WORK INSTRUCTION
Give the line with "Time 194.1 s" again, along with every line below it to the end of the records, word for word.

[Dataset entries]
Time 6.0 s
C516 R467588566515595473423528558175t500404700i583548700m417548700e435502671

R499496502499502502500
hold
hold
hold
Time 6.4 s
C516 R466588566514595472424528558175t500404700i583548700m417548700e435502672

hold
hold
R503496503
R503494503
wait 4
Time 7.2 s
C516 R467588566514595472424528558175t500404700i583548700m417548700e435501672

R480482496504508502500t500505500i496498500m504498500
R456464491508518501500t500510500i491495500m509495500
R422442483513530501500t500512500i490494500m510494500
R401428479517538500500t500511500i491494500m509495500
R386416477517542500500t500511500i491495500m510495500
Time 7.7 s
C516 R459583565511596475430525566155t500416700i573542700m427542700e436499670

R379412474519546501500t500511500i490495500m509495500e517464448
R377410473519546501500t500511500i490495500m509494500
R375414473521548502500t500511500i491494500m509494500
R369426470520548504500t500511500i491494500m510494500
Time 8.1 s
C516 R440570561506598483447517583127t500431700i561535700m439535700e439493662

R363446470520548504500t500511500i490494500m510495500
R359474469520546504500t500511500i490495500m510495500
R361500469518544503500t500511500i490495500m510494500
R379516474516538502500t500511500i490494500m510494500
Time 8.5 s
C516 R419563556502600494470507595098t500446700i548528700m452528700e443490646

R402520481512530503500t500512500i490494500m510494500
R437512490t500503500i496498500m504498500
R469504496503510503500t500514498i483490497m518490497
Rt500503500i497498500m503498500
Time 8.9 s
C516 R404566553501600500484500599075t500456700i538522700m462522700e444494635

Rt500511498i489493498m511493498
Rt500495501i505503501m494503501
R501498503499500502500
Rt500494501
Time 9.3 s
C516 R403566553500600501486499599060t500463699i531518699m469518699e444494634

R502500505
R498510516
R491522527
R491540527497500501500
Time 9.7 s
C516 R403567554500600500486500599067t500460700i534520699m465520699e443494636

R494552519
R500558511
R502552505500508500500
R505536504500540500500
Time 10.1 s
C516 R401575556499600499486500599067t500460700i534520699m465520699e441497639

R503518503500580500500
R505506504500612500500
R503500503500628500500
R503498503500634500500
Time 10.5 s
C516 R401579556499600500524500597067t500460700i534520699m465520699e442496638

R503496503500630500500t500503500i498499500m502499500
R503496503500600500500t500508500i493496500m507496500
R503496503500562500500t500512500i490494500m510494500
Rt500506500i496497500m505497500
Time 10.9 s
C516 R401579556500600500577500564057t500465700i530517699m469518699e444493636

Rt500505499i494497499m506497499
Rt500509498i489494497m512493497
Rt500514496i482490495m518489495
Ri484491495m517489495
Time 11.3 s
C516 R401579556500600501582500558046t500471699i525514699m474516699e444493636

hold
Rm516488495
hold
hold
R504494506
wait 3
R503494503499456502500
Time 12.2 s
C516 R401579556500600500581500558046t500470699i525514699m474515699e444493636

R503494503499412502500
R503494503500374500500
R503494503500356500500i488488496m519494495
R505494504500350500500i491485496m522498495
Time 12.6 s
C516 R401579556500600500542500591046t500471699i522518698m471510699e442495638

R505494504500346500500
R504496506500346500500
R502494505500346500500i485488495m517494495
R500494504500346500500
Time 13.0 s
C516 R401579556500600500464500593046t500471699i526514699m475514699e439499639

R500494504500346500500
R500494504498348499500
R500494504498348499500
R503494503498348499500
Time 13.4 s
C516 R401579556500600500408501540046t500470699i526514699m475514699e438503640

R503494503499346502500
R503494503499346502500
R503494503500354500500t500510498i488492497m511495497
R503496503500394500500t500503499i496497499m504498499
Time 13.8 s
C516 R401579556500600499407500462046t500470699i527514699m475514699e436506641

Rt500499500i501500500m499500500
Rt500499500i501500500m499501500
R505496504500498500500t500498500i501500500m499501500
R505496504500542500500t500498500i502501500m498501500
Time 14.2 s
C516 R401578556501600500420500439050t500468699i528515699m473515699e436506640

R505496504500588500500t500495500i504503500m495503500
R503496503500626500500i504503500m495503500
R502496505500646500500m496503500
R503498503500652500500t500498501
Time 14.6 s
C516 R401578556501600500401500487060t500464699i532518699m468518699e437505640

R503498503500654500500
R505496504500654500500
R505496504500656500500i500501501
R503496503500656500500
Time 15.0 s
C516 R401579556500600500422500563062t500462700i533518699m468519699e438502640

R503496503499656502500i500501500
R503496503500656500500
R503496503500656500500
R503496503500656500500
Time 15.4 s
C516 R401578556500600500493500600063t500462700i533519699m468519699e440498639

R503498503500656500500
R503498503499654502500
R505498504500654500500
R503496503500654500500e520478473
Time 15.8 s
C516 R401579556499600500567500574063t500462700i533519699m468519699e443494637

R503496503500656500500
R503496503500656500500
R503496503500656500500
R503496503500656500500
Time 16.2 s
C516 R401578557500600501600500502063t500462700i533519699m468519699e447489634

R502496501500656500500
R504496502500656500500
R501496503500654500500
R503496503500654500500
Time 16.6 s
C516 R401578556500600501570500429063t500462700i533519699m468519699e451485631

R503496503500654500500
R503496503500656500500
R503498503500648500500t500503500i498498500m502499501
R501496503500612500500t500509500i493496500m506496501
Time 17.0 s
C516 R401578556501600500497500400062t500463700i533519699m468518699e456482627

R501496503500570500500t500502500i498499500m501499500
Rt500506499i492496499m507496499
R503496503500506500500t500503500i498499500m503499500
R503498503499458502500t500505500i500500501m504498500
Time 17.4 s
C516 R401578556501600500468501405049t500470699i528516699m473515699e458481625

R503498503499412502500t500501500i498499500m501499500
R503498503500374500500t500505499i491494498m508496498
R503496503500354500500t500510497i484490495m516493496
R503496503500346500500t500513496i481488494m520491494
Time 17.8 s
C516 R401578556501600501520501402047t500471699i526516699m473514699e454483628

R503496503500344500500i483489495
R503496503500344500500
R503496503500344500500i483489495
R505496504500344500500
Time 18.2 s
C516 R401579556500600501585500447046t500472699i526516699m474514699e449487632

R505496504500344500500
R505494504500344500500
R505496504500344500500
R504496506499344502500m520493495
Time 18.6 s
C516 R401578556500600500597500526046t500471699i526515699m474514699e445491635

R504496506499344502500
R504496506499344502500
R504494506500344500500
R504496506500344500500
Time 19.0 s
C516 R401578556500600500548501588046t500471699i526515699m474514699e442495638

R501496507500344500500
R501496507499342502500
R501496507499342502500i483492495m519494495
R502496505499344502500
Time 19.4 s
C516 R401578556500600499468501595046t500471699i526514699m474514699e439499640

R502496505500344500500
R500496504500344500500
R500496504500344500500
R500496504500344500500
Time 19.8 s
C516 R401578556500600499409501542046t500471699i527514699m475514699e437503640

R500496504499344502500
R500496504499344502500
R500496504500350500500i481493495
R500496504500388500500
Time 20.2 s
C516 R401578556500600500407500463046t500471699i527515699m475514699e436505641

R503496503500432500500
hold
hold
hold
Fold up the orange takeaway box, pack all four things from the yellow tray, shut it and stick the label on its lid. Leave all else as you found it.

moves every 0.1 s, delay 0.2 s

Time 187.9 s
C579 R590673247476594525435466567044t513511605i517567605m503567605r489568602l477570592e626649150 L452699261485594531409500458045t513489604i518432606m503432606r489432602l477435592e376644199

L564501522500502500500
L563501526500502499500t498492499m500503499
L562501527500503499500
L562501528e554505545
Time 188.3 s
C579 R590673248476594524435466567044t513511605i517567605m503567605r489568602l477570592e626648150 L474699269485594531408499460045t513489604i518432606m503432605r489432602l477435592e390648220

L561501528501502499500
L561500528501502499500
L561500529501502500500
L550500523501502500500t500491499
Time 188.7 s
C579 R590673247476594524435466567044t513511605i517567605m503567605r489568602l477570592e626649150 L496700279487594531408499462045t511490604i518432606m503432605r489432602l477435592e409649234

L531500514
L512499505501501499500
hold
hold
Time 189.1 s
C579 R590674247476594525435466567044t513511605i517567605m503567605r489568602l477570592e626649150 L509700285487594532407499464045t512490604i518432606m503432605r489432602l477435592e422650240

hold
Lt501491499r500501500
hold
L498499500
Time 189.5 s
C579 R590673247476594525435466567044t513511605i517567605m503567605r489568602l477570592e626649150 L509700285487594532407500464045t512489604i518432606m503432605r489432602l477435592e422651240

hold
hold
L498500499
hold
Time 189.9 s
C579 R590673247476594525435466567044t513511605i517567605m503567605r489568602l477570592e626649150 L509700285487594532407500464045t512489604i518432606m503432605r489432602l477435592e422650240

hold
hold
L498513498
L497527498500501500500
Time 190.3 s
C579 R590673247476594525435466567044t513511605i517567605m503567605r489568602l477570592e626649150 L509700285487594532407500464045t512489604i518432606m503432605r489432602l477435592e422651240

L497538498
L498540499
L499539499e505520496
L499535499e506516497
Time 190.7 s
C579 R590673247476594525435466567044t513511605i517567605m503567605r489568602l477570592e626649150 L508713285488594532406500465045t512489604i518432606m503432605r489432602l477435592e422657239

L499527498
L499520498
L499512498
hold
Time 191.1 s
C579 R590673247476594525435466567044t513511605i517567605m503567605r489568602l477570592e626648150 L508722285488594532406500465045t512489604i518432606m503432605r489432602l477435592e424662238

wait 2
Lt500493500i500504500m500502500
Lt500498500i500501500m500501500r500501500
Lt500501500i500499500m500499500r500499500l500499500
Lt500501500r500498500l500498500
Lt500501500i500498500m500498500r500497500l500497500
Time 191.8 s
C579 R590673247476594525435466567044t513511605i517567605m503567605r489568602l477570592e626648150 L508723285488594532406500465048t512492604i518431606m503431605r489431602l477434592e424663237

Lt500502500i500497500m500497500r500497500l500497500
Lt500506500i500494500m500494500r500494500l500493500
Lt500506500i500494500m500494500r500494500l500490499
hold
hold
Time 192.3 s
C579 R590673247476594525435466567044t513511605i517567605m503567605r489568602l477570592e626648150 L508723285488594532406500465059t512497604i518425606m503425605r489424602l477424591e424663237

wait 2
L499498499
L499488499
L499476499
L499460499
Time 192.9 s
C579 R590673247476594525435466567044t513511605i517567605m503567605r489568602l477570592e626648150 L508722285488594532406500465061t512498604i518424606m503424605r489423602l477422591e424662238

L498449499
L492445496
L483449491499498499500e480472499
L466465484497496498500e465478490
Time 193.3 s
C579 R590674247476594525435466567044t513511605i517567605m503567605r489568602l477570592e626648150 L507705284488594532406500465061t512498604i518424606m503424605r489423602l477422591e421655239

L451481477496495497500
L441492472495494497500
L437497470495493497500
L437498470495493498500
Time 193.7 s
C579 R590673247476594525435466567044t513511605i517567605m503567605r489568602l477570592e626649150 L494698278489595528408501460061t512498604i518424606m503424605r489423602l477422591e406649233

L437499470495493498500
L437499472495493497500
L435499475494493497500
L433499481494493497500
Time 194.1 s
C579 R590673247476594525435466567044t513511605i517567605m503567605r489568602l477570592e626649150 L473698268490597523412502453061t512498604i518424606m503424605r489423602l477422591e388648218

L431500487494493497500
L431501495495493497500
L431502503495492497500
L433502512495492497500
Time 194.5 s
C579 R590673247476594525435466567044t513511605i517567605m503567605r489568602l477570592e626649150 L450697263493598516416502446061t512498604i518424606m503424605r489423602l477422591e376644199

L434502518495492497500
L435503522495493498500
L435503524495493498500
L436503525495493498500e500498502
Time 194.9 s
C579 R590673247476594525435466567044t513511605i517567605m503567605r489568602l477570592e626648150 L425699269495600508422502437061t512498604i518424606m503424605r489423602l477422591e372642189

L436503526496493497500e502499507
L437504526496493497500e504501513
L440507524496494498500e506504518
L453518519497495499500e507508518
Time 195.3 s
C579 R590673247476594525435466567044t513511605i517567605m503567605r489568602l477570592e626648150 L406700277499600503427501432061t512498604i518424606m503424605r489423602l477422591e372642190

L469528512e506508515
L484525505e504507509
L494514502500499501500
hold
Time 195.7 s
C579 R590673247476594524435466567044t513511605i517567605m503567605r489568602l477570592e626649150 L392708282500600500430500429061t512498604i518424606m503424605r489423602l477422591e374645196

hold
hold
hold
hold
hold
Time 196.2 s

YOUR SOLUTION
Time 194.1 s
C579 R590673247476594525435466567044t513511605i517567605m503567605r489568602l477570592e626649150 L473698268490597523412502453061t512498604i518424606m503424605r489423602l477422591e388648218

L431500487494493497500
L431501495495493497500
L431502503495492497500
L433502512495492497500
Time 194.5 s
C579 R590673247476594525435466567044t513511605i517567605m503567605r489568602l477570592e626649150 L450697263493598516416502446061t512498604i518424606m503424605r489423602l477422591e376644199

L434502518495492497500
L435503522495493498500
L435503524495493498500
L436503525495493498500e500498502
Time 194.9 s
C579 R590673247476594525435466567044t513511605i517567605m503567605r489568602l477570592e626648150 L425699269495600508422502437061t512498604i518424606m503424605r489423602l477422591e372642189

L436503526496493497500e502499507
L437504526496493497500e504501513
L440507524496494498500e506504518
L453518519497495499500e507508518
Time 195.3 s
C579 R590673247476594525435466567044t513511605i517567605m503567605r489568602l477570592e626648150 L406700277499600503427501432061t512498604i518424606m503424605r489423602l477422591e372642190

L469528512e506508515
L484525505e504507509
L494514502500499501500
hold
Time 195.7 s
C579 R590673247476594524435466567044t513511605i517567605m503567605r489568602l477570592e626649150 L392708282500600500430500429061t512498604i518424606m503424605r489423602l477422591e374645196

hold
hold
hold
hold
hold
Time 196.2 s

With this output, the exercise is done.